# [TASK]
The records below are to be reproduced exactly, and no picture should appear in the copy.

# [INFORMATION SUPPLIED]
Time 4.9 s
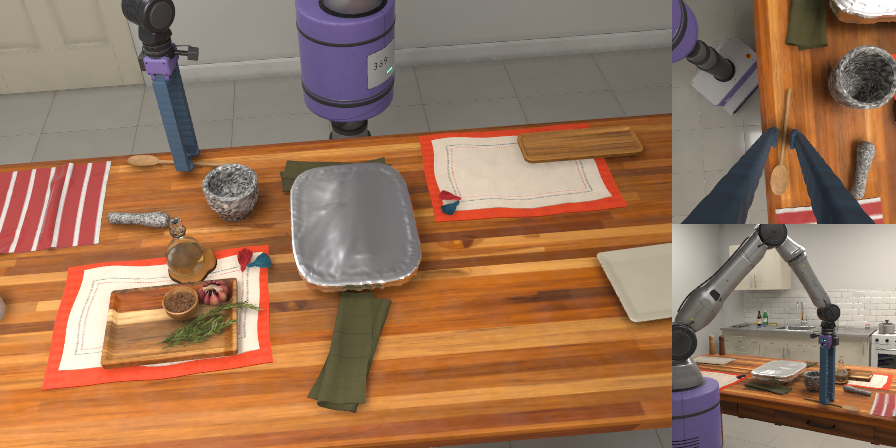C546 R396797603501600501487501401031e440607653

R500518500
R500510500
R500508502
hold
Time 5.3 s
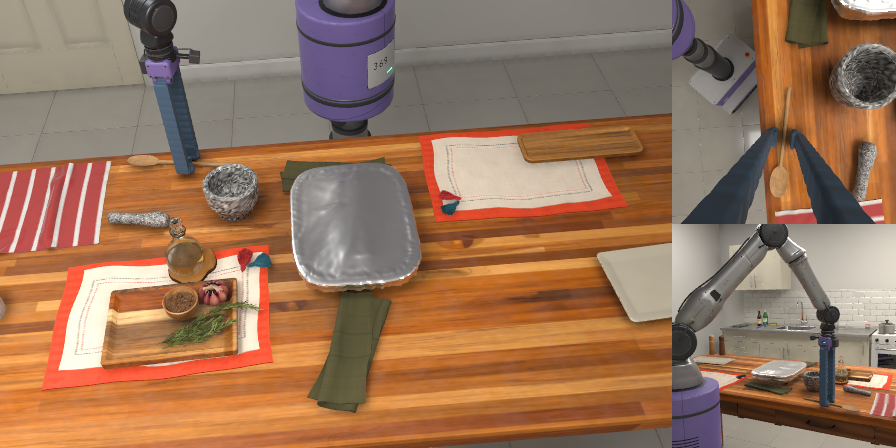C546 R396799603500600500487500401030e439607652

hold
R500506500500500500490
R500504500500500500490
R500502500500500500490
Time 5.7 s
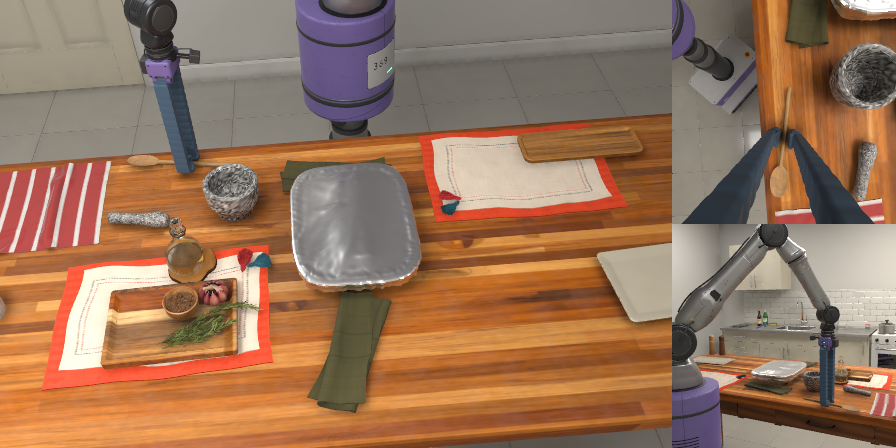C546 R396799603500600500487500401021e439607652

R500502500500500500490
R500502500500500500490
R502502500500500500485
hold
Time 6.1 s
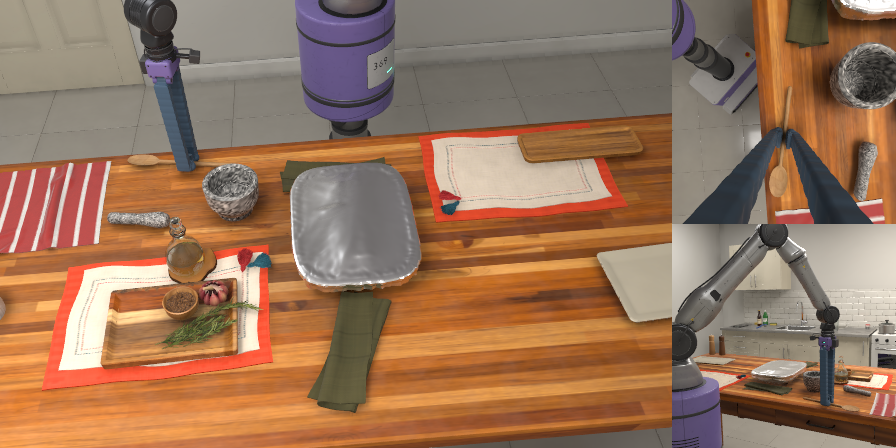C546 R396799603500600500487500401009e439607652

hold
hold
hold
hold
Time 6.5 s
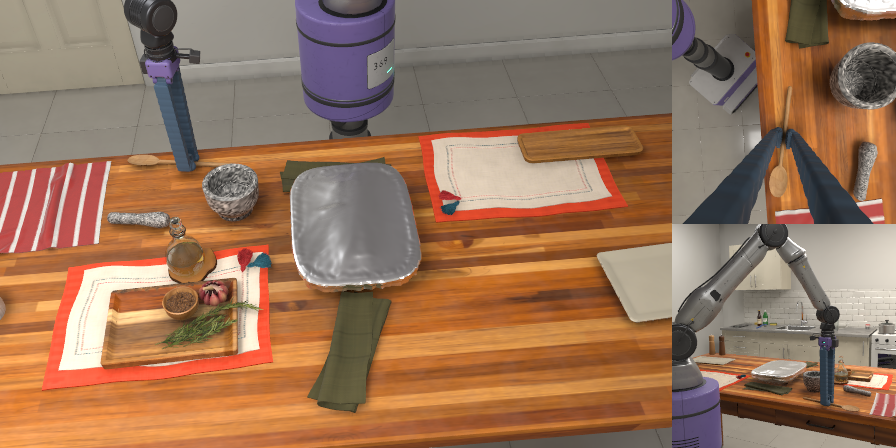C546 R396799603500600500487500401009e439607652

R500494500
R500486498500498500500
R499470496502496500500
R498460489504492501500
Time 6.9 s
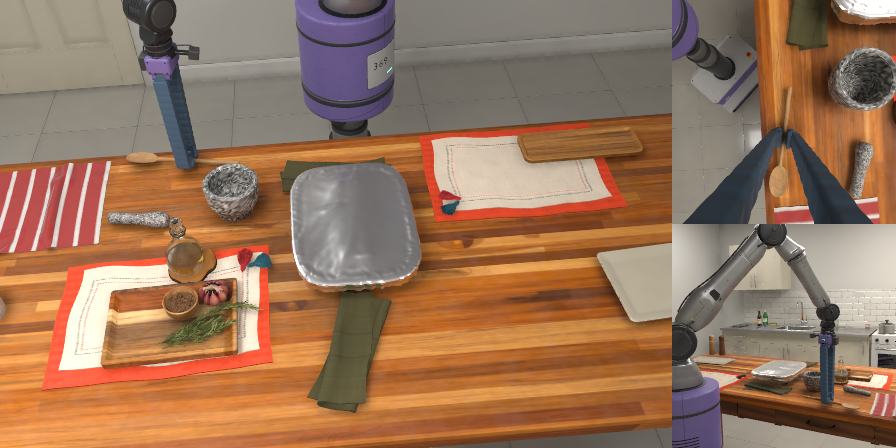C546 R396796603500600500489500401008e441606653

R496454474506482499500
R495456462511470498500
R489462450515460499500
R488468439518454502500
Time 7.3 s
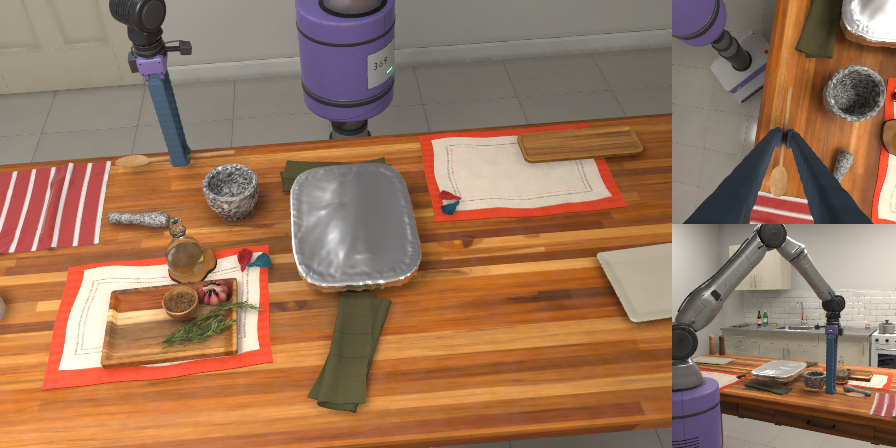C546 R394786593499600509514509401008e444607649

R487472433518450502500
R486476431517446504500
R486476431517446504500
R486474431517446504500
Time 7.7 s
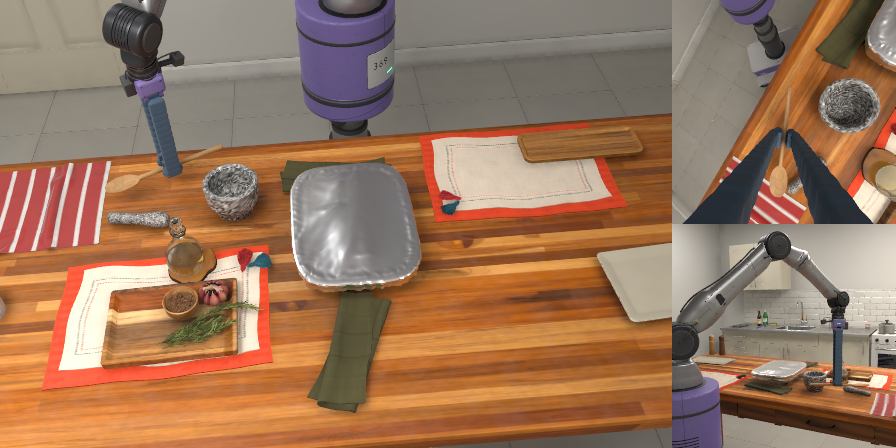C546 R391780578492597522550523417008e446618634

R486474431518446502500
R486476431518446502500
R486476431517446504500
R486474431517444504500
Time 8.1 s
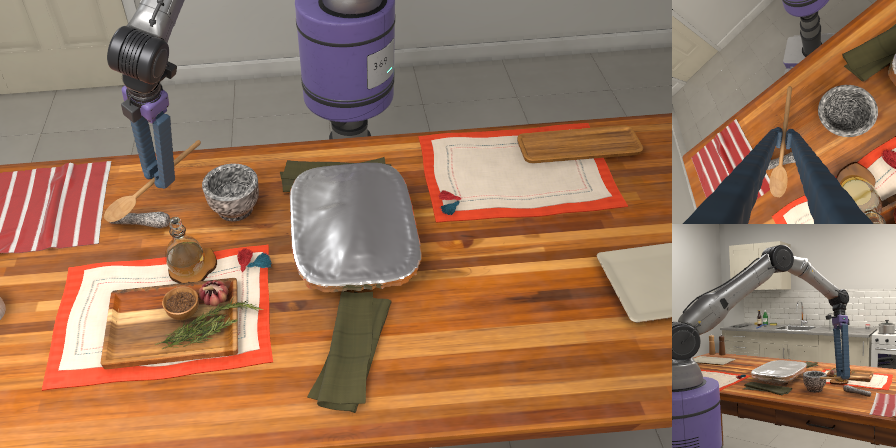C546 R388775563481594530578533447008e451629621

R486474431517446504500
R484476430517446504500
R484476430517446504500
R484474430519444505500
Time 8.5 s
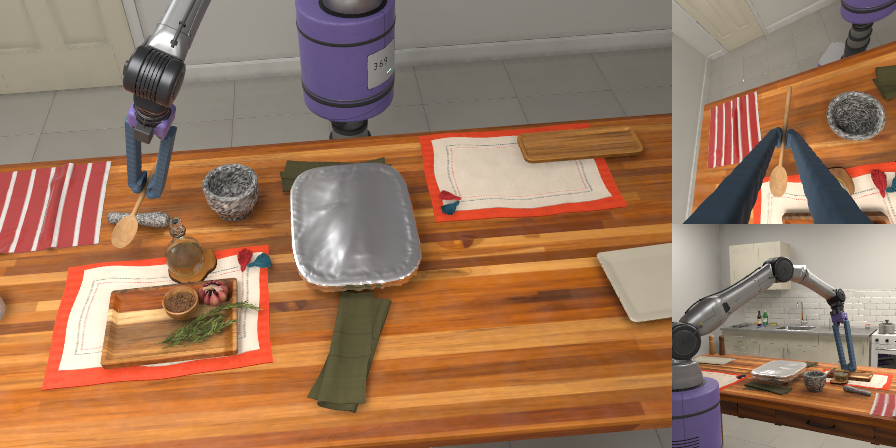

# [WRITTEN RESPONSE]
Time 4.9 s
C546 R396797603501600501487501401031e440607653

R500518500
R500510500
R500508502
hold
Time 5.3 s
C546 R396799603500600500487500401030e439607652

hold
R500506500500500500490
R500504500500500500490
R500502500500500500490
Time 5.7 s
C546 R396799603500600500487500401021e439607652

R500502500500500500490
R500502500500500500490
R502502500500500500485
hold
Time 6.1 s
C546 R396799603500600500487500401009e439607652

hold
hold
hold
hold
Time 6.5 s
C546 R396799603500600500487500401009e439607652

R500494500
R500486498500498500500
R499470496502496500500
R498460489504492501500
Time 6.9 s
C546 R396796603500600500489500401008e441606653

R496454474506482499500
R495456462511470498500
R489462450515460499500
R488468439518454502500
Time 7.3 s
C546 R394786593499600509514509401008e444607649

R487472433518450502500
R486476431517446504500
R486476431517446504500
R486474431517446504500
Time 7.7 s
C546 R391780578492597522550523417008e446618634

R486474431518446502500
R486476431518446502500
R486476431517446504500
R486474431517444504500
Time 8.1 s
C546 R388775563481594530578533447008e451629621

R486474431517446504500
R484476430517446504500
R484476430517446504500
R484474430519444505500
Time 8.5 s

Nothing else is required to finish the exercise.